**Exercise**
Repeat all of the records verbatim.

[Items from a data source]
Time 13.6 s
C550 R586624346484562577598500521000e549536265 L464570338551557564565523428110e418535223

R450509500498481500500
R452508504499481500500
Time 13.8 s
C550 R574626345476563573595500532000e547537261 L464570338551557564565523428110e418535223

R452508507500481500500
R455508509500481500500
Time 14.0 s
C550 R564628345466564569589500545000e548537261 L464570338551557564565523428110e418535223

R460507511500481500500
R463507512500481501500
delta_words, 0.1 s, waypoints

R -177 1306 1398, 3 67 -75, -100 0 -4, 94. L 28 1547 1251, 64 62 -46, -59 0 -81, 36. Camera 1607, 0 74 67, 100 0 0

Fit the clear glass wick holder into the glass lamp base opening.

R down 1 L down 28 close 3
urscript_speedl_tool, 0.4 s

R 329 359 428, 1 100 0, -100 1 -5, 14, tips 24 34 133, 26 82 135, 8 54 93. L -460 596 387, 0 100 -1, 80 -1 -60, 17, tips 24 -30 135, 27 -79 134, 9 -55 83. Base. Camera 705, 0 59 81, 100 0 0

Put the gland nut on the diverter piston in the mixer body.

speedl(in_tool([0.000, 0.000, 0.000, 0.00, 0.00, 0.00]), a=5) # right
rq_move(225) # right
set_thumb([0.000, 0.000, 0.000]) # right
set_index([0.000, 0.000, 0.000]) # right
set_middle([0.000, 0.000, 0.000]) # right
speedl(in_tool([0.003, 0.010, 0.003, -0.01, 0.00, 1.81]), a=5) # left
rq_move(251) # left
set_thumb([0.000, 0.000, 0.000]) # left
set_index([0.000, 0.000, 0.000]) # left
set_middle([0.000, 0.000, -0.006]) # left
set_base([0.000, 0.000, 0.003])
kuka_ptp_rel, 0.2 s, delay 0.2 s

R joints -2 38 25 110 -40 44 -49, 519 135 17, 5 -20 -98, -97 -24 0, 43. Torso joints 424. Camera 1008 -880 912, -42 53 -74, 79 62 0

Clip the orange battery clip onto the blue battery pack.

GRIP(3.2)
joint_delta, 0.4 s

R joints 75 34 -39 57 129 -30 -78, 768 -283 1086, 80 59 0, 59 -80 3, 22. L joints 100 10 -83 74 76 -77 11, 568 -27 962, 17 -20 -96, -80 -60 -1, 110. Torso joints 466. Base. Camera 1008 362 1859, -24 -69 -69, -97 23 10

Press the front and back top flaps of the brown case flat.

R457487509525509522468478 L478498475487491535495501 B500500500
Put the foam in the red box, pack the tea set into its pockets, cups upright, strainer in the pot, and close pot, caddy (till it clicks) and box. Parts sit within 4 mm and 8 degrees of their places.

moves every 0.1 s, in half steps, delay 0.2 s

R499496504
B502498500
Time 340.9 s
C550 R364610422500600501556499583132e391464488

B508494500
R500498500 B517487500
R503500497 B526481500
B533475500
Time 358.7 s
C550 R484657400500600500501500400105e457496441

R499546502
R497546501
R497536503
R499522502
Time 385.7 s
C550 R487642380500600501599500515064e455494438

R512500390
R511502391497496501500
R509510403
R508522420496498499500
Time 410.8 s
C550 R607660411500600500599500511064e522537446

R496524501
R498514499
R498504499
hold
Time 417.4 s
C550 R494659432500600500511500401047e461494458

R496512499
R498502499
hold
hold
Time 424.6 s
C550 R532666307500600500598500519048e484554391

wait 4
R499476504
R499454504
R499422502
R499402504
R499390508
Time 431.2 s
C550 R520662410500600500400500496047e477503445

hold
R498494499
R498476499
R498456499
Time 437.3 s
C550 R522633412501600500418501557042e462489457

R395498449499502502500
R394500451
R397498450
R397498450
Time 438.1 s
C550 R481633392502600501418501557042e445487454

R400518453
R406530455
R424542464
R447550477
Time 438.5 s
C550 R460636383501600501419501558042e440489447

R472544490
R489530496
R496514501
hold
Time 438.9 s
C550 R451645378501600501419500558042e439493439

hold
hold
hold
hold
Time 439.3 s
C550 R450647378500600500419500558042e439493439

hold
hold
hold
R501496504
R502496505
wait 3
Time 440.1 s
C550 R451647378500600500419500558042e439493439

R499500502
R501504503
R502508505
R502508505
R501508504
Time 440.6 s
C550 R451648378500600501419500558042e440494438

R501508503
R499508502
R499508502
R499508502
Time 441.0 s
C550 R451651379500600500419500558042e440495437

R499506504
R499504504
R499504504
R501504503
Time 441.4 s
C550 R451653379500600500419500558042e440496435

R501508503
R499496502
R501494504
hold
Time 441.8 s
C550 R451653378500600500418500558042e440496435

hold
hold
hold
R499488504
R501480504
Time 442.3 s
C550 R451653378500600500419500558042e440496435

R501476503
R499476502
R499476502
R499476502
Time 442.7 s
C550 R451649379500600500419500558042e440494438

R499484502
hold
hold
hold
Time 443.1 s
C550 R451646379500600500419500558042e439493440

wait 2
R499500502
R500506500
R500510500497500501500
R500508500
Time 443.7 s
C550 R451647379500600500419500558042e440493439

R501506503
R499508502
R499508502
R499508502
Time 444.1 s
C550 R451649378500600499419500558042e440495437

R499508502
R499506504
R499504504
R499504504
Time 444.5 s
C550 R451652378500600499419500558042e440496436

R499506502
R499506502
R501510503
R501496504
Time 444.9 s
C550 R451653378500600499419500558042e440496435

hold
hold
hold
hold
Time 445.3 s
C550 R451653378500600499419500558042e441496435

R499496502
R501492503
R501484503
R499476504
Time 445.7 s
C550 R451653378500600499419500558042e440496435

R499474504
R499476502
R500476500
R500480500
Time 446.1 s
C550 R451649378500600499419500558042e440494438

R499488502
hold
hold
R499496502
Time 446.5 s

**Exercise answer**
Time 13.6 s
C550 R586624346484562577598500521000e549536265 L464570338551557564565523428110e418535223

R450509500498481500500
R452508504499481500500
Time 13.8 s
C550 R574626345476563573595500532000e547537261 L464570338551557564565523428110e418535223

R452508507500481500500
R455508509500481500500
Time 14.0 s
C550 R564628345466564569589500545000e548537261 L464570338551557564565523428110e418535223

R460507511500481500500
R463507512500481501500
delta_words, 0.1 s, waypoints

R -177 1306 1398, 3 67 -75, -100 0 -4, 94. L 28 1547 1251, 64 62 -46, -59 0 -81, 36. Camera 1607, 0 74 67, 100 0 0

Fit the clear glass wick holder into the glass lamp base opening.

R down 1 L down 28 close 3
urscript_speedl_tool, 0.4 s

R 329 359 428, 1 100 0, -100 1 -5, 14, tips 24 34 133, 26 82 135, 8 54 93. L -460 596 387, 0 100 -1, 80 -1 -60, 17, tips 24 -30 135, 27 -79 134, 9 -55 83. Base. Camera 705, 0 59 81, 100 0 0

Put the gland nut on the diverter piston in the mixer body.

speedl(in_tool([0.000, 0.000, 0.000, 0.00, 0.00, 0.00]), a=5) # right
rq_move(225) # right
set_thumb([0.000, 0.000, 0.000]) # right
set_index([0.000, 0.000, 0.000]) # right
set_middle([0.000, 0.000, 0.000]) # right
speedl(in_tool([0.003, 0.010, 0.003, -0.01, 0.00, 1.81]), a=5) # left
rq_move(251) # left
set_thumb([0.000, 0.000, 0.000]) # left
set_index([0.000, 0.000, 0.000]) # left
set_middle([0.000, 0.000, -0.006]) # left
set_base([0.000, 0.000, 0.003])
kuka_ptp_rel, 0.2 s, delay 0.2 s

R joints -2 38 25 110 -40 44 -49, 519 135 17, 5 -20 -98, -97 -24 0, 43. Torso joints 424. Camera 1008 -880 912, -42 53 -74, 79 62 0

Clip the orange battery clip onto the blue battery pack.

GRIP(3.2)
joint_delta, 0.4 s

R joints 75 34 -39 57 129 -30 -78, 768 -283 1086, 80 59 0, 59 -80 3, 22. L joints 100 10 -83 74 76 -77 11, 568 -27 962, 17 -20 -96, -80 -60 -1, 110. Torso joints 466. Base. Camera 1008 362 1859, -24 -69 -69, -97 23 10

Press the front and back top flaps of the brown case flat.

R457487509525509522468478 L478498475487491535495501 B500500500
Put the foam in the red box, pack the tea set into its pockets, cups upright, strainer in the pot, and close pot, caddy (till it clicks) and box. Parts sit within 4 mm and 8 degrees of their places.

moves every 0.1 s, in half steps, delay 0.2 s

R499496504
B502498500
Time 340.9 s
C550 R364610422500600501556499583132e391464488

B508494500
R500498500 B517487500
R503500497 B526481500
B533475500
Time 358.7 s
C550 R484657400500600500501500400105e457496441

R499546502
R497546501
R497536503
R499522502
Time 385.7 s
C550 R487642380500600501599500515064e455494438

R512500390
R511502391497496501500
R509510403
R508522420496498499500
Time 410.8 s
C550 R607660411500600500599500511064e522537446

R496524501
R498514499
R498504499
hold
Time 417.4 s
C550 R494659432500600500511500401047e461494458

R496512499
R498502499
hold
hold
Time 424.6 s
C550 R532666307500600500598500519048e484554391

wait 4
R499476504
R499454504
R499422502
R499402504
R499390508
Time 431.2 s
C550 R520662410500600500400500496047e477503445

hold
R498494499
R498476499
R498456499
Time 437.3 s
C550 R522633412501600500418501557042e462489457

R395498449499502502500
R394500451
R397498450
R397498450
Time 438.1 s
C550 R481633392502600501418501557042e445487454

R400518453
R406530455
R424542464
R447550477
Time 438.5 s
C550 R460636383501600501419501558042e440489447

R472544490
R489530496
R496514501
hold
Time 438.9 s
C550 R451645378501600501419500558042e439493439

hold
hold
hold
hold
Time 439.3 s
C550 R450647378500600500419500558042e439493439

hold
hold
hold
R501496504
R502496505
wait 3
Time 440.1 s
C550 R451647378500600500419500558042e439493439

R499500502
R501504503
R502508505
R502508505
R501508504
Time 440.6 s
C550 R451648378500600501419500558042e440494438

R501508503
R499508502
R499508502
R499508502
Time 441.0 s
C550 R451651379500600500419500558042e440495437

R499506504
R499504504
R499504504
R501504503
Time 441.4 s
C550 R451653379500600500419500558042e440496435

R501508503
R499496502
R501494504
hold
Time 441.8 s
C550 R451653378500600500418500558042e440496435

hold
hold
hold
R499488504
R501480504
Time 442.3 s
C550 R451653378500600500419500558042e440496435

R501476503
R499476502
R499476502
R499476502
Time 442.7 s
C550 R451649379500600500419500558042e440494438

R499484502
hold
hold
hold
Time 443.1 s
C550 R451646379500600500419500558042e439493440

wait 2
R499500502
R500506500
R500510500497500501500
R500508500
Time 443.7 s
C550 R451647379500600500419500558042e440493439

R501506503
R499508502
R499508502
R499508502
Time 444.1 s
C550 R451649378500600499419500558042e440495437

R499508502
R499506504
R499504504
R499504504
Time 444.5 s
C550 R451652378500600499419500558042e440496436

R499506502
R499506502
R501510503
R501496504
Time 444.9 s
C550 R451653378500600499419500558042e440496435

hold
hold
hold
hold
Time 445.3 s
C550 R451653378500600499419500558042e441496435

R499496502
R501492503
R501484503
R499476504
Time 445.7 s
C550 R451653378500600499419500558042e440496435

R499474504
R499476502
R500476500
R500480500
Time 446.1 s
C550 R451649378500600499419500558042e440494438

R499488502
hold
hold
R499496502
Time 446.5 s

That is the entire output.